L'équation des milices





Le maire rappelle les deux conditions des autochtones Guérés avant toute réoccupation des plantations : Ils ne peuvent plus occuper (de façon anarchique) les forêts sans l'accord des (vrais) propriétaires terriens. Il faut qu'ils disent qui est le tuteur qui leur a donné la forêt. Aussi, même si la guerre est finie à Bloléquin, elle n'est pas terminée au plan national. Ils craignent toujours d'autres attaques (des rebelles). Donc, il faut attendre la fin définitive de la guerre.

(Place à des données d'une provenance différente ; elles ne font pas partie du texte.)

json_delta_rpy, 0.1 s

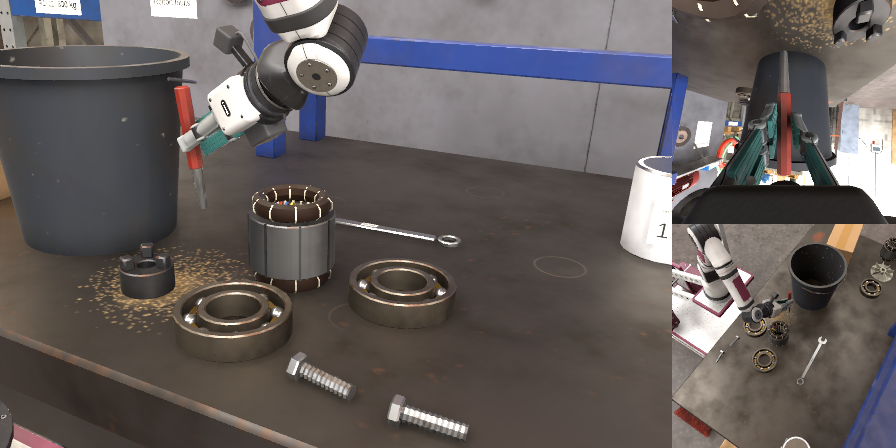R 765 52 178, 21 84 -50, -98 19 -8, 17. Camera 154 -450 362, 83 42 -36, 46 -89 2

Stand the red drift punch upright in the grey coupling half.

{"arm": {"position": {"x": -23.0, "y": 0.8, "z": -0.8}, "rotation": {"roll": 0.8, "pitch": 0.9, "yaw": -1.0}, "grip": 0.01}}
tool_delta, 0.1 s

Les allogènes peuvent revenir à Bloléquin. Ils n'ont pas à craindre pour leur sécurité, rassure Oulaï Tako Anderson dit ?'Tarzan de l'Ouest''. Le doyen Gode Zou Simplice, le conseiller politique du Flgo abonde dans le même sens que ?'Tarzan''. Il réclame pour les 3.004 combattants laissés sur le carreau un juste traitement par leur prise en compte dans le cadre du Programme national du désarmement, démobilisation et réinsertion. Aucun de nos éléments n'a été désarmé. Chacun a encore son arme. Il faut qu'on fasse le Ddr à Bloléquin, réclame-t-il. Tout comme les différents chefs de zones : Tarzan, Tao Fulbert dit Zoum, Tia Alexandre, Béhé Hyppolite dit Bayoul, B. Joseph dit Kazadi. Face au sort qui leur est réservé, ils se sentent trahis, abandonnés. Aujourd'hui, ils sont amers. Ils trouvent insignifiant ce qui a été fait pour eux au regard des risques qu'ils ont pris en allant au front, pour livrer bataille contre les rebelles. Au risque de leur vie. Nous ne sommes pas contre ce qui est fait pour les autres (milices). Mais nous voulons un traitement équitable dans les dons qui sont faits par les autorités, précise le conseiller politique du Flgo. Et de mettre en garde : Les enfants ne sont pas contents et ce n'est pas bon pour le processus de sortie de crise. Dont acte.